To counter the yen’s rapid depreciation, the BOJ has intervened in the foreign exchange market, buying up the yen to support its value[5][15][16]. Recent data suggests that the BOJ may have spent around 3.66 trillion yen ($23.59 billion) on Wednesday, May 1, 2024, in its latest attempt to prop up the currency[16]. This follows a suspected intervention on Monday, April 29, when the yen suddenly strengthened from around 160 to 155 against the dollar[14][15].

However, the effectiveness of these interventions remains questionable. Despite the BOJ’s efforts, the yen has continued to weaken, with analysts suggesting that intervention can only slow the pace of depreciation but cannot change the overall direction of the currency’s movement[13]. The BOJ’s actions have also raised concerns about the sustainability of such measures, given the potential impact on Japan’s foreign exchange reserves and the risk of triggering a cycle of competitive devaluations[17].

The global implications of a persistently weak yen are significant. A weaker yen can make Japanese exports more competitive, potentially putting pressure on other Asian currencies and eroding the competitive advantage of countries like China[9][19]. It could also lead to increased demand for U.S. Treasuries as Japanese investors seek higher yields, potentially impacting global bond markets[11].

Moreover, if the yen’s weakness persists or accelerates, it could undermine confidence in the currency and Japan’s economic stability[3][11]. This, in turn, could have spillover effects on global financial markets, given Japan’s position as the world’s third-largest economy and a major source of foreign direct investment[19].

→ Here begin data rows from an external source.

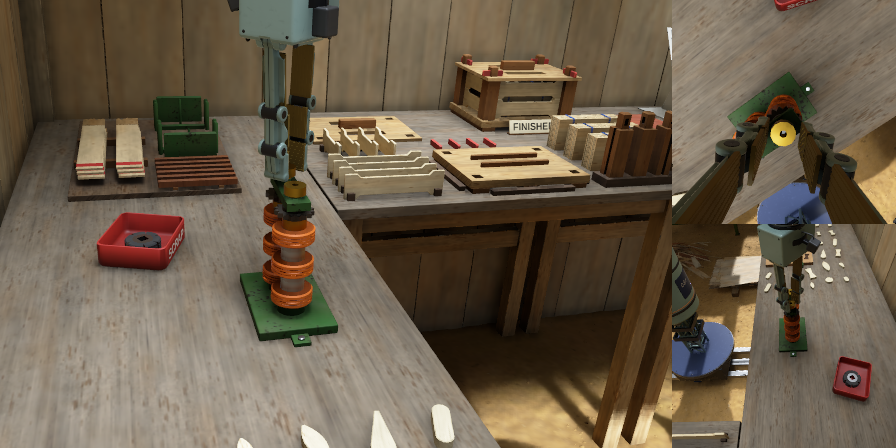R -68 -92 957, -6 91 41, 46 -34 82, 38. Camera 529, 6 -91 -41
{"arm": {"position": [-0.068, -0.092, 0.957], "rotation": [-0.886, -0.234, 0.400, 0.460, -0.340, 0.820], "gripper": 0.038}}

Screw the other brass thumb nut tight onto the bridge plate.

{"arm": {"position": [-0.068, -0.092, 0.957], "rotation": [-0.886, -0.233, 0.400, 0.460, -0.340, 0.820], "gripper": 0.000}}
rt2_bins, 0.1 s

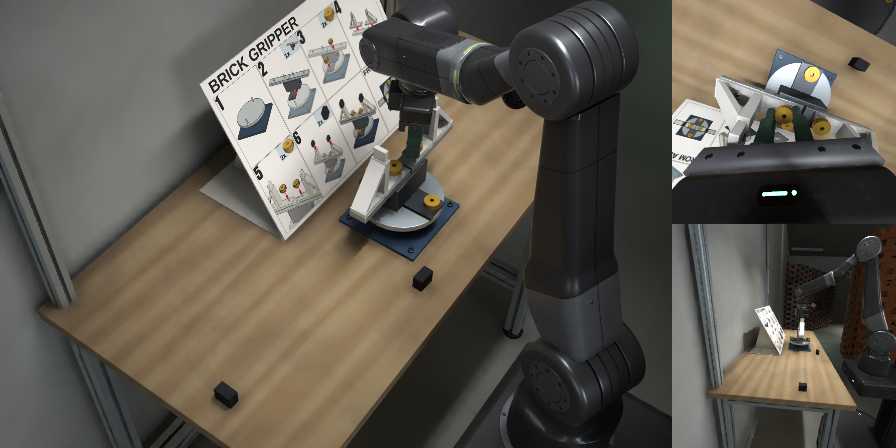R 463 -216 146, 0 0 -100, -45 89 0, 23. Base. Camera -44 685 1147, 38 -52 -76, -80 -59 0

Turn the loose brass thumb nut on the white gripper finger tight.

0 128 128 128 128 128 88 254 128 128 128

In conclusion, the Japanese yen’s rapid depreciation is a cause for concern, with far-reaching implications for both Japan and the global economy. While the BOJ’s interventions may provide temporary relief, the underlying factors driving the yen’s weakness, such as interest rate differentials and economic challenges, are unlikely to abate in the near term. As the BOJ continues to fight against the tide, investors and policymakers worldwide will be closely watching the yen’s movements and the potential ripple effects on global markets. The question remains: how long can the BOJ’s sandbags hold back the flood?


If the Yen’s depreciation becomes too rapid or disorderly, it could lead to a sudden reversal if Japanese investors start repatriating funds to avoid further currency losses. This could potentially disrupt demand at U.S. bond auctions and lead to higher yields. The wide interest rate differential between the U.S. and Japan has made the yen a popular funding currency for carry trades, in which investors borrow in low-yielding Yen to invest in higher-yielding assets in other currencies, profiting from the interest rate spread.

 The BOJ’s interventions to support the yen have introduced volatility and uncertainty into the bond market, which is the LAST place we want to see uncertainty. This has made investors more cautious about aggressively selling the Yen, as they fear further interventions.

If the yen’s volatility continues or if there are signs that the BOJ may shift to a more hawkish stance, it could reduce the attractiveness of Yen-funded carry trades. This, in turn, could lead to a unwinding of these positions, potentially triggering a rapid APPRECIATION in the Yen.

So the weak Yen is currently supporting demand for U.S. Treasuries and fueling carry trades, but this dynamic is fragile, to say the least. Shifts in market sentiment, changes in monetary policy expectations, or disorderly currency movements could quickly alter the picture and turn it very ugly, very fast!